A simple way to think about it:
- The cap is a ceiling on one component of itemized deductions.
- The standard deduction is the alternative “all-in” deduction.
- Each year you pick whichever is larger.
Because standard deduction amounts change annually, many filers check IRS tables each tax year on irs.gov.
6) What is not subject to the SALT cap (common immigrant confusion)
Several tax items are often mixed up with SALT. Some are not limited by the SALT deduction cap at all.
Examples generally not subject to the SALT cap:
- State taxes paid for a business or self-employment activity, deducted on Schedule C
- State taxes tied to rental property, deducted on Schedule E
- Foreign taxes, usually handled through the foreign tax credit (often on Form 1116), rather than SALT
This matters for immigrant founders, side-gig consultants, and landlords. Those expenses typically live outside Schedule A.
7) PTET: a workaround for some business owners (not most employees)
Employees usually cannot bypass the SALT deduction cap. Prepaying state taxes does not remove the cap. Re-labeling taxes as charitable contributions has been limited by the IRS.
Business owners can have a different path. Many states allow a Pass-Through Entity Tax (PTET) for certain entities:
- S-Corporation
- Partnership
- LLC taxed as partnership
Under PTET, the entity pays state tax at the business level, and the owner often receives a state tax credit. The business-level deduction can avoid the individual SALT cap in many cases.
💡 If you own a business, consult on PTET elections and entity structure for SALT cap efficiency. PTET rules vary by state. A CPA or tax attorney can confirm whether an election is available and sensible for your facts.
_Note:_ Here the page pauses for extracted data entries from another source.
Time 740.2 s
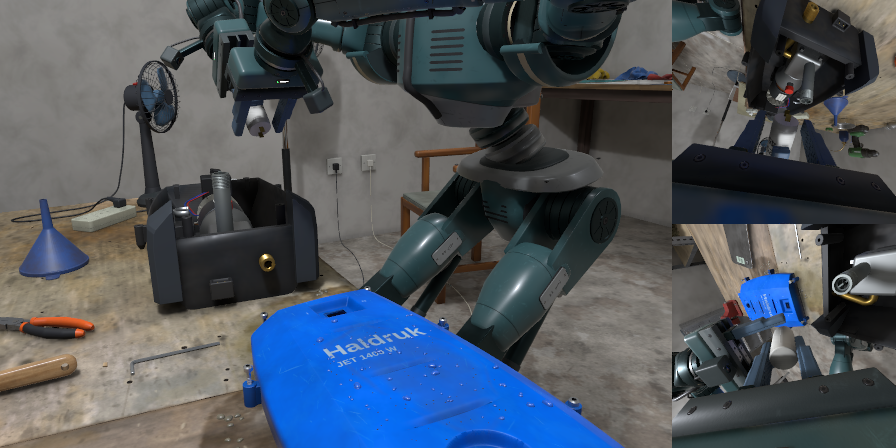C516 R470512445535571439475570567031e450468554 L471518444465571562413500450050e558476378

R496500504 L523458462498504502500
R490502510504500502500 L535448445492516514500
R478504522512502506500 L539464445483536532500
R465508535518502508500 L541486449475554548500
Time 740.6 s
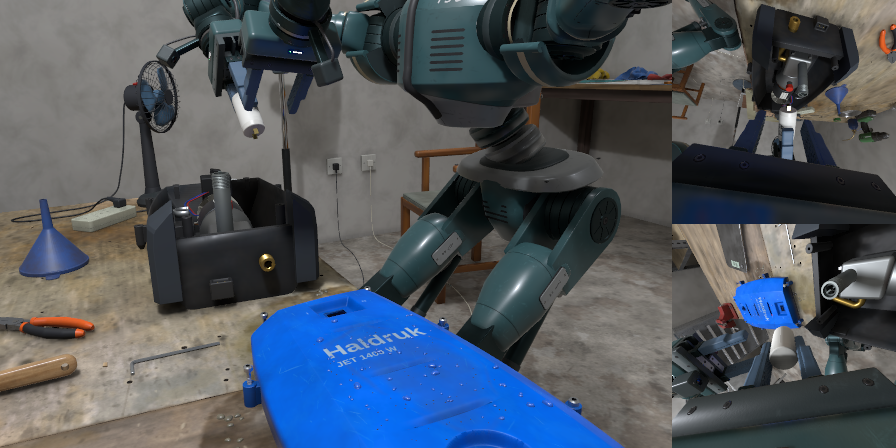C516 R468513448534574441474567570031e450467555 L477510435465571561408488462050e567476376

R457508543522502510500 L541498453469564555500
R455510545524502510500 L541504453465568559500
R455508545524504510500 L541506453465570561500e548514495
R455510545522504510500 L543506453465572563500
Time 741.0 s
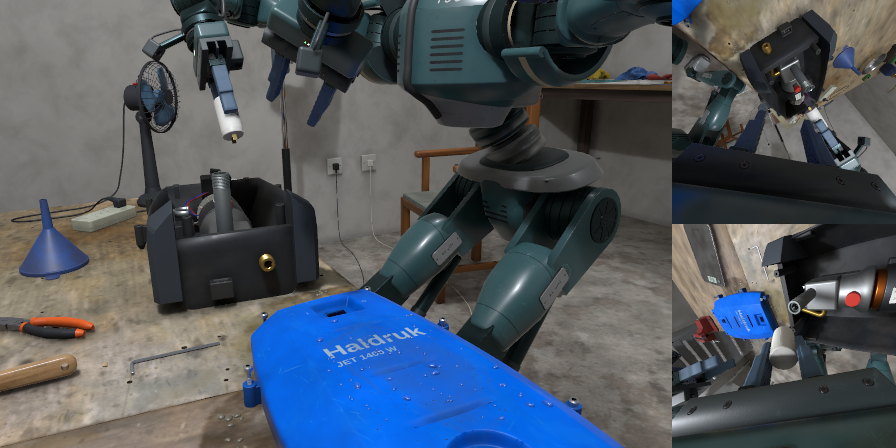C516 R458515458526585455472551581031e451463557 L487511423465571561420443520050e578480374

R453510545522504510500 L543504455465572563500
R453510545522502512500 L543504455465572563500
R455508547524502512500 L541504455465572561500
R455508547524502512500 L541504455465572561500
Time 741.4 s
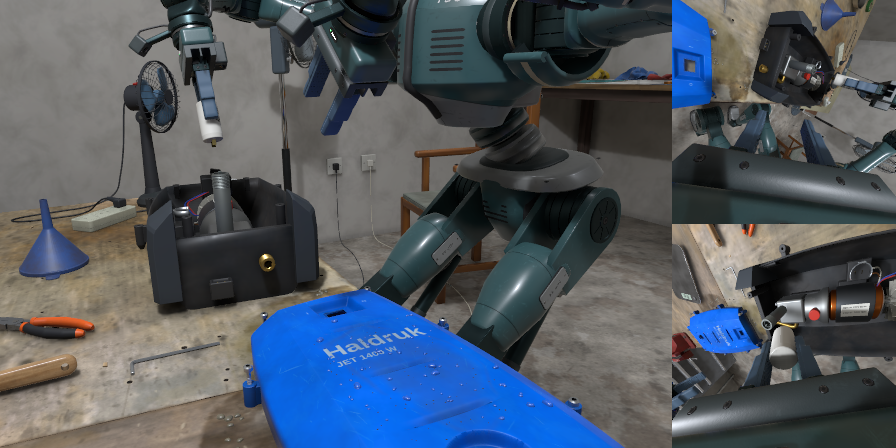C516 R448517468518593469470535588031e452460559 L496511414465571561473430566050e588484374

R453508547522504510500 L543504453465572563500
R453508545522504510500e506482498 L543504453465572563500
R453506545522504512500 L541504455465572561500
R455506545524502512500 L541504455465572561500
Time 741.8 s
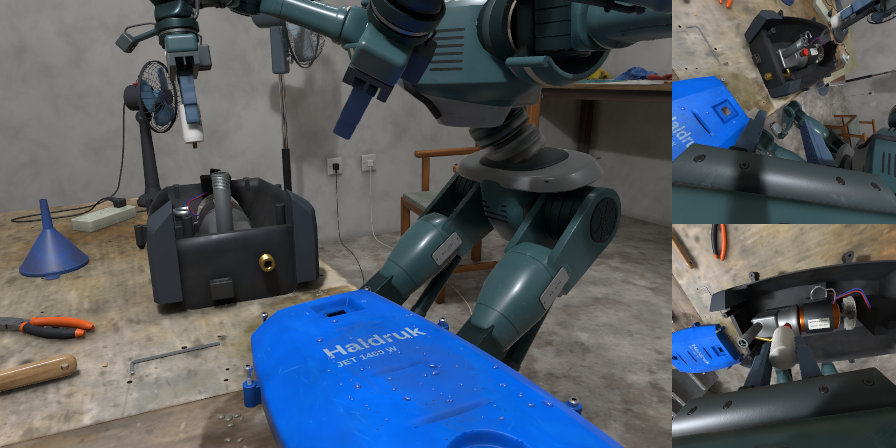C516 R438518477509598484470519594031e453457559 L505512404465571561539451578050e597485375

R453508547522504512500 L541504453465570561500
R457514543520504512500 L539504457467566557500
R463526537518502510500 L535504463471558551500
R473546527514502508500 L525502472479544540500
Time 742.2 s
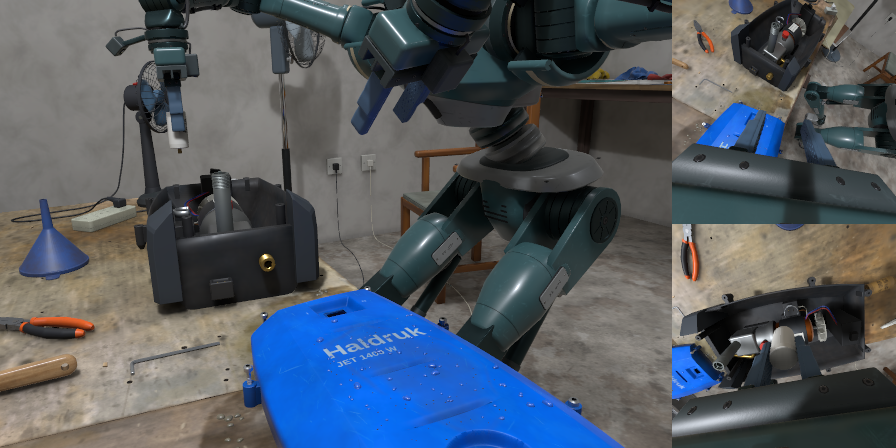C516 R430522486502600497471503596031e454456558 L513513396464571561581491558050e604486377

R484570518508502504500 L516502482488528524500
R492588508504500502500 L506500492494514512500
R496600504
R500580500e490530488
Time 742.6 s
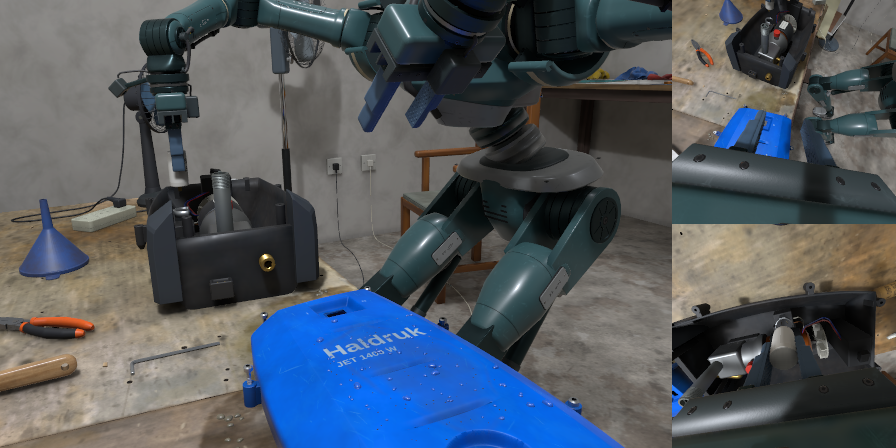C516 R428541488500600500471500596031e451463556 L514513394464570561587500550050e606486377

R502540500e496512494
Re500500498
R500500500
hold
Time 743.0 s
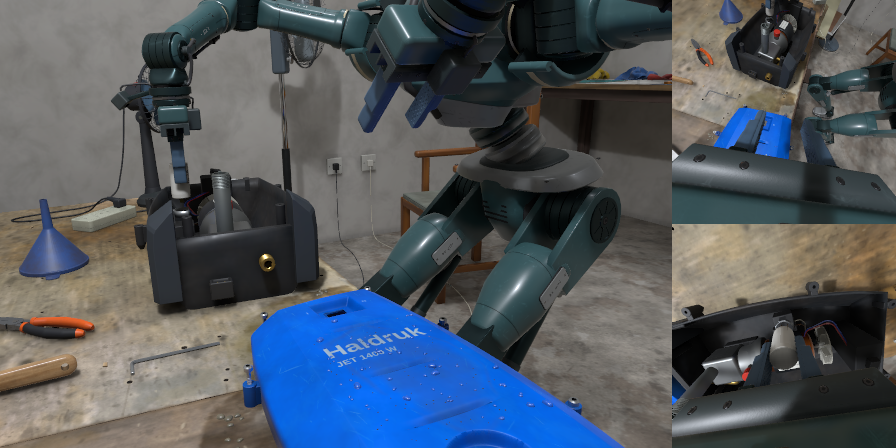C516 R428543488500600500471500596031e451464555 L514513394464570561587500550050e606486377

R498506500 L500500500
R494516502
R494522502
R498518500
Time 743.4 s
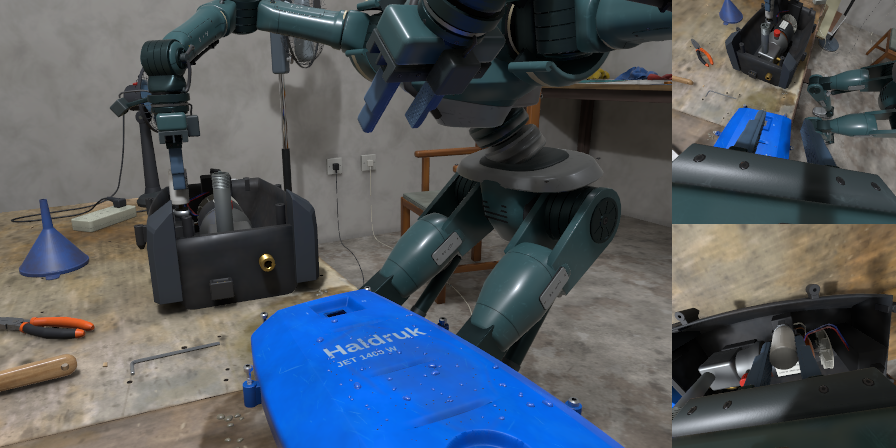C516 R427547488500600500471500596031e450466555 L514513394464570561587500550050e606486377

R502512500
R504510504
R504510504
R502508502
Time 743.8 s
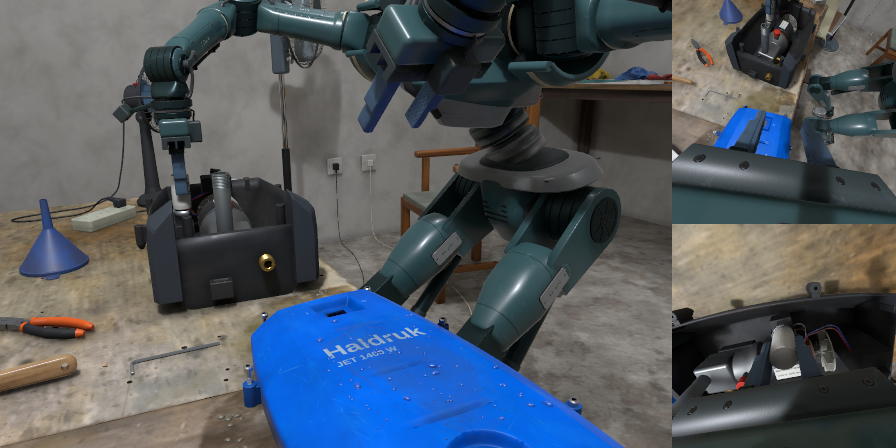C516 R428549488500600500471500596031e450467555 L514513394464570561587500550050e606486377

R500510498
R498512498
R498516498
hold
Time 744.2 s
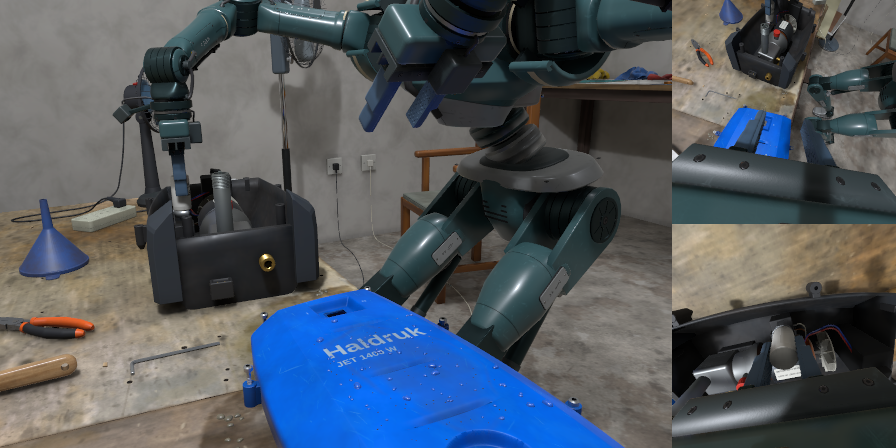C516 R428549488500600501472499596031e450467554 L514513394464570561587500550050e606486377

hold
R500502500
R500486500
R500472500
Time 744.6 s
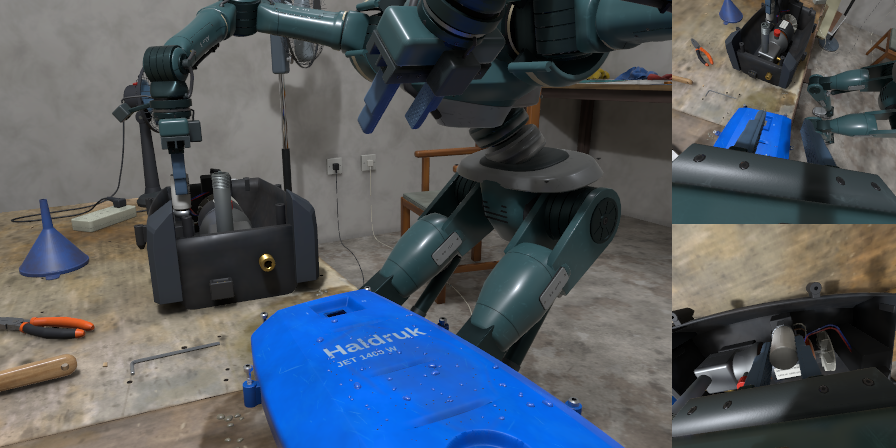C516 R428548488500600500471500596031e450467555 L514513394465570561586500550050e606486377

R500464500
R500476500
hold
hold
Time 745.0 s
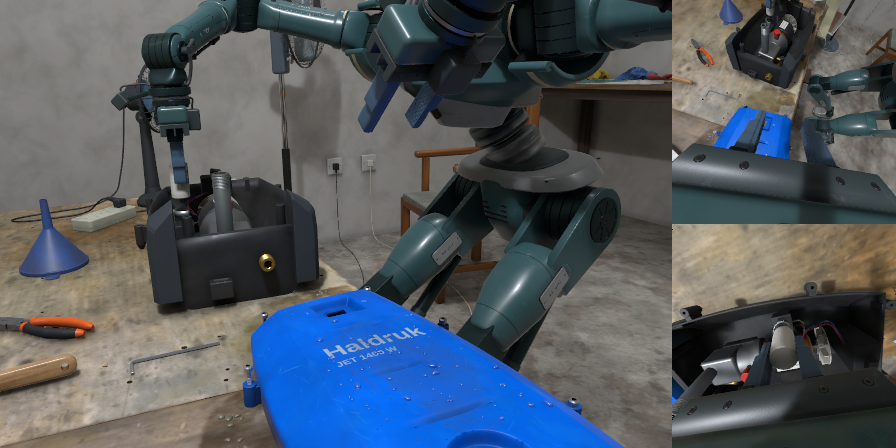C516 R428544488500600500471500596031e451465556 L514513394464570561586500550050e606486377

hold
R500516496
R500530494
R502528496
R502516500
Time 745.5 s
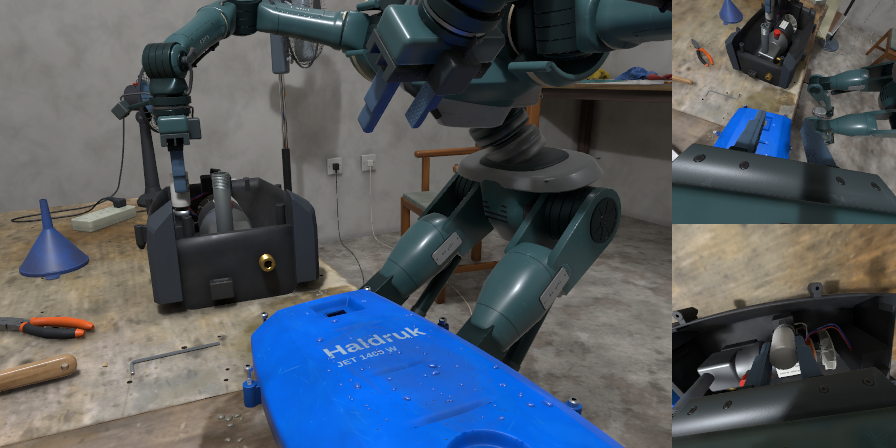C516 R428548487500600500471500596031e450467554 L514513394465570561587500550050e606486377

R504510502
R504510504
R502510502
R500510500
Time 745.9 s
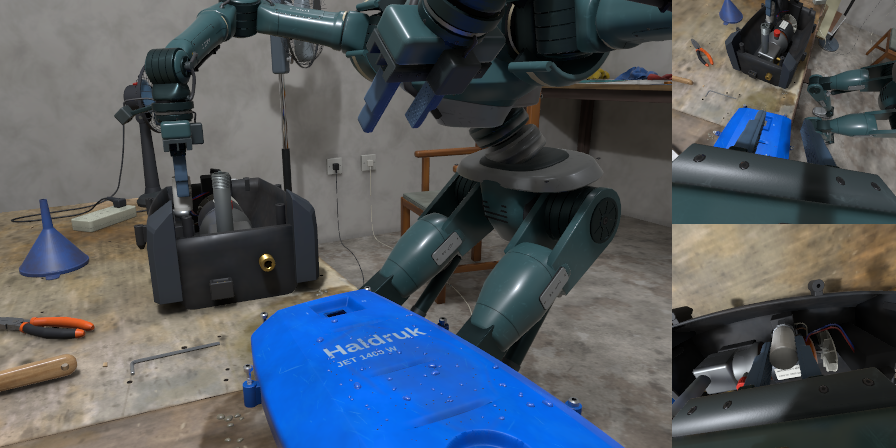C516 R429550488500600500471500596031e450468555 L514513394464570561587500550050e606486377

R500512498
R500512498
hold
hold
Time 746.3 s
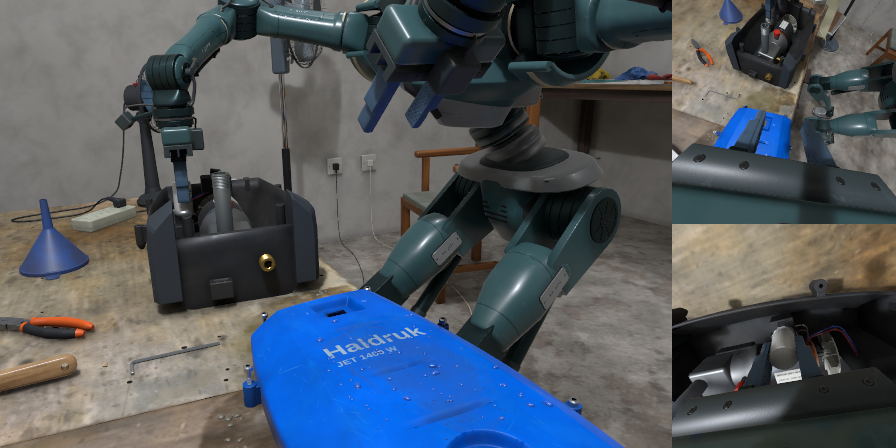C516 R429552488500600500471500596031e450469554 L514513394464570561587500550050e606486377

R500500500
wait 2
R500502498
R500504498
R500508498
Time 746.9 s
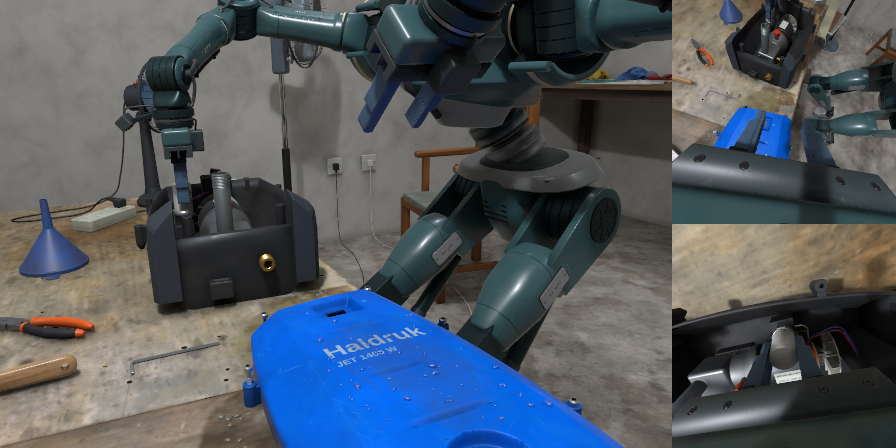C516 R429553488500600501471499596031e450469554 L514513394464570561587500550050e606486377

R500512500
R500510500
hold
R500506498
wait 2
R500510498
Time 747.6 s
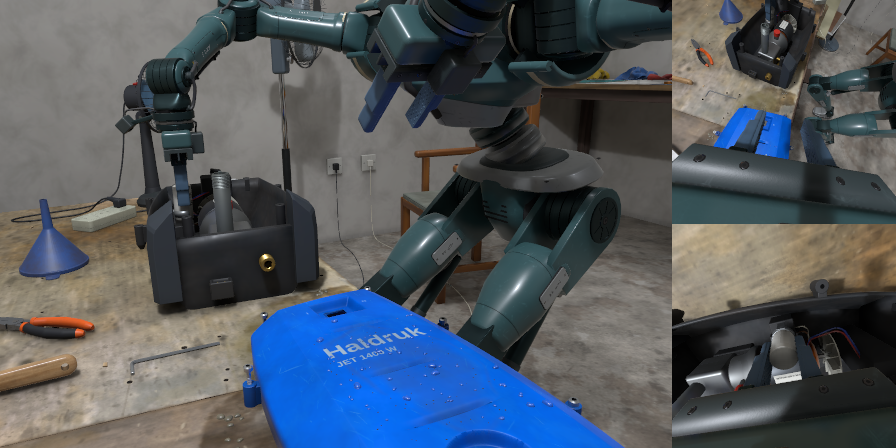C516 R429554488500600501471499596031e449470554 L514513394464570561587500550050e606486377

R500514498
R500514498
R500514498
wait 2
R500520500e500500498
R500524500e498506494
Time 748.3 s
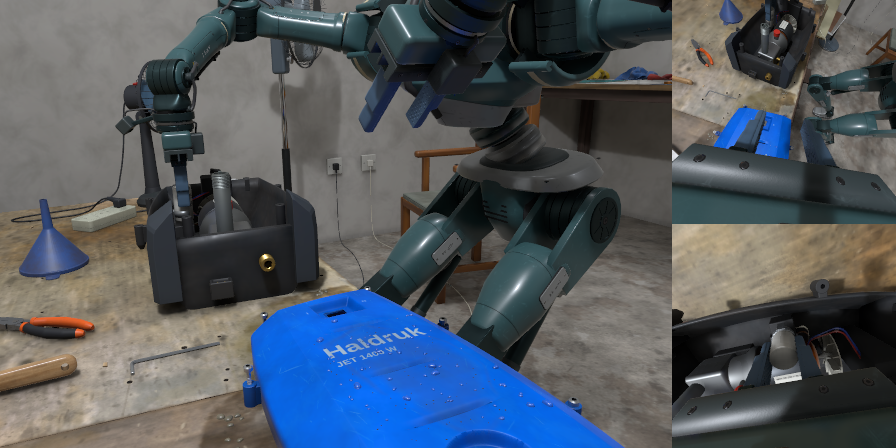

8) Practical planning steps for H-1B, OPT, and new green cards (2025–2029 window)
Run decisions by tax year. A move in late December can change what state taxes apply. A home purchase can change property taxes quickly. Equity pay can push MAGI above the phase-out line.
Action steps that often help:
- Model itemized vs standard every year, especially when you add a home, marriage, or a new state.
- Watch MAGI around $500,000 in Tax Year 2025, since the 30% phase-out can reduce the higher cap.
- Time income events when possible, like bonuses or RSU vests, if you expect to hover near the phase-out threshold.
- Consider location planning with your immigration timeline, because a multi-year stay in California or New York can look different under a $40,000+ cap versus a $10,000 cap.
- If self-employed or a founder, ask about PTET early, before deadlines for entity elections or state filings.
✅ Run annual itemized vs standard deduction analysis, especially when residing in high-tax states or considering home ownership.
Disclaimer and closing guidance
This article discusses tax planning implications and should include a disclaimer that individual circumstances vary; consult a qualified tax advisor. Tax laws change; numbers are as stated and may be updated by new legislation.
For many H-1B professionals and workers coming off OPT in California, New York, New Jersey, Massachusetts, or Illinois, the single most time-sensitive step is to model Tax Year 2025 and your $500,000 MAGI exposure now, before compensation and housing decisions lock in.
The SALT deduction cap is increasing from $10,000 to over $40,000 for the 2025–2029 tax years. This change primarily benefits high-earning professionals in high-tax states who itemize deductions. However, a phase-out applies to those earning over $500,000 MAGI. The cap is scheduled to revert to $10,000 in 2030 unless new legislation is passed. Taxpayers should model their deductions annually to optimize their filings.